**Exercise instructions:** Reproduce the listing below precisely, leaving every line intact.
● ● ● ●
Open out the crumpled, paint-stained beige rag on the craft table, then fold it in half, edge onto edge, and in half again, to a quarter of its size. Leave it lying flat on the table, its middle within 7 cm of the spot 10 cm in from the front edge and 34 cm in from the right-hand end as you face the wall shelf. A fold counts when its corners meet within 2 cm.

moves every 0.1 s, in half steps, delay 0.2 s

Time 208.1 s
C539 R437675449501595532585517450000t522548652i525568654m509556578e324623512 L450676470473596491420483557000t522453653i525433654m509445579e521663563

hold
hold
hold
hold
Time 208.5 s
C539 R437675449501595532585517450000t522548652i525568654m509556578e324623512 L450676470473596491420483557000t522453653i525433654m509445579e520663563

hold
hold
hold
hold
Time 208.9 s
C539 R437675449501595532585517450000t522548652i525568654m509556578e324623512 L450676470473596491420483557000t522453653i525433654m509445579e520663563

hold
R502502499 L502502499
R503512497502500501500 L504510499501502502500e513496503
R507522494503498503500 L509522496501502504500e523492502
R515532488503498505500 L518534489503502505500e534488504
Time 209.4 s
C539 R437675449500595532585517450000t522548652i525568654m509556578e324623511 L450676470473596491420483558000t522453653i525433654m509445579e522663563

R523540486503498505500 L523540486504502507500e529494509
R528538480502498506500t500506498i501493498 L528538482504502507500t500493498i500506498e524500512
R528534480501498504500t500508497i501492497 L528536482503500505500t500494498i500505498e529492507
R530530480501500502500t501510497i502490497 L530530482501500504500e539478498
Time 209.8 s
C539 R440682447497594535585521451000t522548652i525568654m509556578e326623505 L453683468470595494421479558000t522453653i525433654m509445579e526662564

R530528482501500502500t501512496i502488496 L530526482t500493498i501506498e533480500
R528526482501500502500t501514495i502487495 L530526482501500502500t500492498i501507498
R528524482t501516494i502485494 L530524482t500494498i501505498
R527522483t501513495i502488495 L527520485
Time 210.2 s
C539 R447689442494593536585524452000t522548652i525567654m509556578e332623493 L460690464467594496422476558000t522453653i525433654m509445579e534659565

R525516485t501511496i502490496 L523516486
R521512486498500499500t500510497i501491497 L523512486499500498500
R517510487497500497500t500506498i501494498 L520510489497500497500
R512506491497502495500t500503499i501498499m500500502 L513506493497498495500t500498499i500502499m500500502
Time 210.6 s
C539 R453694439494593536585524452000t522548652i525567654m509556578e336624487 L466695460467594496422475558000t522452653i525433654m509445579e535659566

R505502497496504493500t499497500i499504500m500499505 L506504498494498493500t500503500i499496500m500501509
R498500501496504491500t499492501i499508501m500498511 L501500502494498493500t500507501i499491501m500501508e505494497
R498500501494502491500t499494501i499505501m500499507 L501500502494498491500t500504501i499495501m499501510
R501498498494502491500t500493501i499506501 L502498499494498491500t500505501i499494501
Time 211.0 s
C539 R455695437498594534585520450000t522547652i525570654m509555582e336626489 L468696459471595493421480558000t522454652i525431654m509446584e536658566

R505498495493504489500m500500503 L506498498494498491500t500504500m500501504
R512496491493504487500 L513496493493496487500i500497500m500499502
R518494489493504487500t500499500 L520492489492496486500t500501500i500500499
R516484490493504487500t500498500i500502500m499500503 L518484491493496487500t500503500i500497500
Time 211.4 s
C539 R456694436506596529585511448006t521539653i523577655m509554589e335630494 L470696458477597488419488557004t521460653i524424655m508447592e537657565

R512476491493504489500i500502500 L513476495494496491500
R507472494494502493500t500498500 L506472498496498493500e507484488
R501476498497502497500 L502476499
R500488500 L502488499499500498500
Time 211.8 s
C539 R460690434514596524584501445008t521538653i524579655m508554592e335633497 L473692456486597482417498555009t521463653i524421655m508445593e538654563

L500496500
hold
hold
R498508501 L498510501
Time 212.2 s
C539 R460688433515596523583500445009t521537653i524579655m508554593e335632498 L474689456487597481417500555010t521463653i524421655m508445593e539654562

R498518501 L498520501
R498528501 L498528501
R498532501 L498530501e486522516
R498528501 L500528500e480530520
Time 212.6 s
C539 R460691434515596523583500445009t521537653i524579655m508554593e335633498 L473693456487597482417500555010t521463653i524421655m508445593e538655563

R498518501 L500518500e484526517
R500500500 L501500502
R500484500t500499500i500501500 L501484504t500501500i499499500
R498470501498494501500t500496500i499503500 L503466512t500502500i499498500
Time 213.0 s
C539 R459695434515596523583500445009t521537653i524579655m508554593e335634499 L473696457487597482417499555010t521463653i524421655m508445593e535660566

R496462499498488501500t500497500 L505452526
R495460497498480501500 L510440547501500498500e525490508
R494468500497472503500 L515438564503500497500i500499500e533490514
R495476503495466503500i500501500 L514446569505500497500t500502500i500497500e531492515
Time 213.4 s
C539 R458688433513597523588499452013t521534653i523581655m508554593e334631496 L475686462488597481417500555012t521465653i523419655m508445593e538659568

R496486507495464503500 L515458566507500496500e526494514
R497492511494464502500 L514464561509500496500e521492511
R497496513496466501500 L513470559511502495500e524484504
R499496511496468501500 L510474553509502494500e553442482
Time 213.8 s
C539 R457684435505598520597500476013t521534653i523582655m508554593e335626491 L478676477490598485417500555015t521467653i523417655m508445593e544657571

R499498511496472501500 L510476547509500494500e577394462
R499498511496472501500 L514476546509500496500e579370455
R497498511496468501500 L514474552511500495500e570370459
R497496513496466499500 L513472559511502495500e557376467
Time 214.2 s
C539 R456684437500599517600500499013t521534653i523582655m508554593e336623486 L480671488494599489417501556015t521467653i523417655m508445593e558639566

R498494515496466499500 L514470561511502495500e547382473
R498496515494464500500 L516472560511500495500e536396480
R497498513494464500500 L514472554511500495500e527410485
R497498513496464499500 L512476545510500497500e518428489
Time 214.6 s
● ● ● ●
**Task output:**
Open out the crumpled, paint-stained beige rag on the craft table, then fold it in half, edge onto edge, and in half again, to a quarter of its size. Leave it lying flat on the table, its middle within 7 cm of the spot 10 cm in from the front edge and 34 cm in from the right-hand end as you face the wall shelf. A fold counts when its corners meet within 2 cm.

moves every 0.1 s, in half steps, delay 0.2 s

Time 208.1 s
C539 R437675449501595532585517450000t522548652i525568654m509556578e324623512 L450676470473596491420483557000t522453653i525433654m509445579e521663563

hold
hold
hold
hold
Time 208.5 s
C539 R437675449501595532585517450000t522548652i525568654m509556578e324623512 L450676470473596491420483557000t522453653i525433654m509445579e520663563

hold
hold
hold
hold
Time 208.9 s
C539 R437675449501595532585517450000t522548652i525568654m509556578e324623512 L450676470473596491420483557000t522453653i525433654m509445579e520663563

hold
R502502499 L502502499
R503512497502500501500 L504510499501502502500e513496503
R507522494503498503500 L509522496501502504500e523492502
R515532488503498505500 L518534489503502505500e534488504
Time 209.4 s
C539 R437675449500595532585517450000t522548652i525568654m509556578e324623511 L450676470473596491420483558000t522453653i525433654m509445579e522663563

R523540486503498505500 L523540486504502507500e529494509
R528538480502498506500t500506498i501493498 L528538482504502507500t500493498i500506498e524500512
R528534480501498504500t500508497i501492497 L528536482503500505500t500494498i500505498e529492507
R530530480501500502500t501510497i502490497 L530530482501500504500e539478498
Time 209.8 s
C539 R440682447497594535585521451000t522548652i525568654m509556578e326623505 L453683468470595494421479558000t522453653i525433654m509445579e526662564

R530528482501500502500t501512496i502488496 L530526482t500493498i501506498e533480500
R528526482501500502500t501514495i502487495 L530526482501500502500t500492498i501507498
R528524482t501516494i502485494 L530524482t500494498i501505498
R527522483t501513495i502488495 L527520485
Time 210.2 s
C539 R447689442494593536585524452000t522548652i525567654m509556578e332623493 L460690464467594496422476558000t522453653i525433654m509445579e534659565

R525516485t501511496i502490496 L523516486
R521512486498500499500t500510497i501491497 L523512486499500498500
R517510487497500497500t500506498i501494498 L520510489497500497500
R512506491497502495500t500503499i501498499m500500502 L513506493497498495500t500498499i500502499m500500502
Time 210.6 s
C539 R453694439494593536585524452000t522548652i525567654m509556578e336624487 L466695460467594496422475558000t522452653i525433654m509445579e535659566

R505502497496504493500t499497500i499504500m500499505 L506504498494498493500t500503500i499496500m500501509
R498500501496504491500t499492501i499508501m500498511 L501500502494498493500t500507501i499491501m500501508e505494497
R498500501494502491500t499494501i499505501m500499507 L501500502494498491500t500504501i499495501m499501510
R501498498494502491500t500493501i499506501 L502498499494498491500t500505501i499494501
Time 211.0 s
C539 R455695437498594534585520450000t522547652i525570654m509555582e336626489 L468696459471595493421480558000t522454652i525431654m509446584e536658566

R505498495493504489500m500500503 L506498498494498491500t500504500m500501504
R512496491493504487500 L513496493493496487500i500497500m500499502
R518494489493504487500t500499500 L520492489492496486500t500501500i500500499
R516484490493504487500t500498500i500502500m499500503 L518484491493496487500t500503500i500497500
Time 211.4 s
C539 R456694436506596529585511448006t521539653i523577655m509554589e335630494 L470696458477597488419488557004t521460653i524424655m508447592e537657565

R512476491493504489500i500502500 L513476495494496491500
R507472494494502493500t500498500 L506472498496498493500e507484488
R501476498497502497500 L502476499
R500488500 L502488499499500498500
Time 211.8 s
C539 R460690434514596524584501445008t521538653i524579655m508554592e335633497 L473692456486597482417498555009t521463653i524421655m508445593e538654563

L500496500
hold
hold
R498508501 L498510501
Time 212.2 s
C539 R460688433515596523583500445009t521537653i524579655m508554593e335632498 L474689456487597481417500555010t521463653i524421655m508445593e539654562

R498518501 L498520501
R498528501 L498528501
R498532501 L498530501e486522516
R498528501 L500528500e480530520
Time 212.6 s
C539 R460691434515596523583500445009t521537653i524579655m508554593e335633498 L473693456487597482417500555010t521463653i524421655m508445593e538655563

R498518501 L500518500e484526517
R500500500 L501500502
R500484500t500499500i500501500 L501484504t500501500i499499500
R498470501498494501500t500496500i499503500 L503466512t500502500i499498500
Time 213.0 s
C539 R459695434515596523583500445009t521537653i524579655m508554593e335634499 L473696457487597482417499555010t521463653i524421655m508445593e535660566

R496462499498488501500t500497500 L505452526
R495460497498480501500 L510440547501500498500e525490508
R494468500497472503500 L515438564503500497500i500499500e533490514
R495476503495466503500i500501500 L514446569505500497500t500502500i500497500e531492515
Time 213.4 s
C539 R458688433513597523588499452013t521534653i523581655m508554593e334631496 L475686462488597481417500555012t521465653i523419655m508445593e538659568

R496486507495464503500 L515458566507500496500e526494514
R497492511494464502500 L514464561509500496500e521492511
R497496513496466501500 L513470559511502495500e524484504
R499496511496468501500 L510474553509502494500e553442482
Time 213.8 s
C539 R457684435505598520597500476013t521534653i523582655m508554593e335626491 L478676477490598485417500555015t521467653i523417655m508445593e544657571

R499498511496472501500 L510476547509500494500e577394462
R499498511496472501500 L514476546509500496500e579370455
R497498511496468501500 L514474552511500495500e570370459
R497496513496466499500 L513472559511502495500e557376467
Time 214.2 s
C539 R456684437500599517600500499013t521534653i523582655m508554593e336623486 L480671488494599489417501556015t521467653i523417655m508445593e558639566

R498494515496466499500 L514470561511502495500e547382473
R498496515494464500500 L516472560511500495500e536396480
R497498513494464500500 L514472554511500495500e527410485
R497498513496464499500 L512476545510500497500e518428489
Time 214.6 s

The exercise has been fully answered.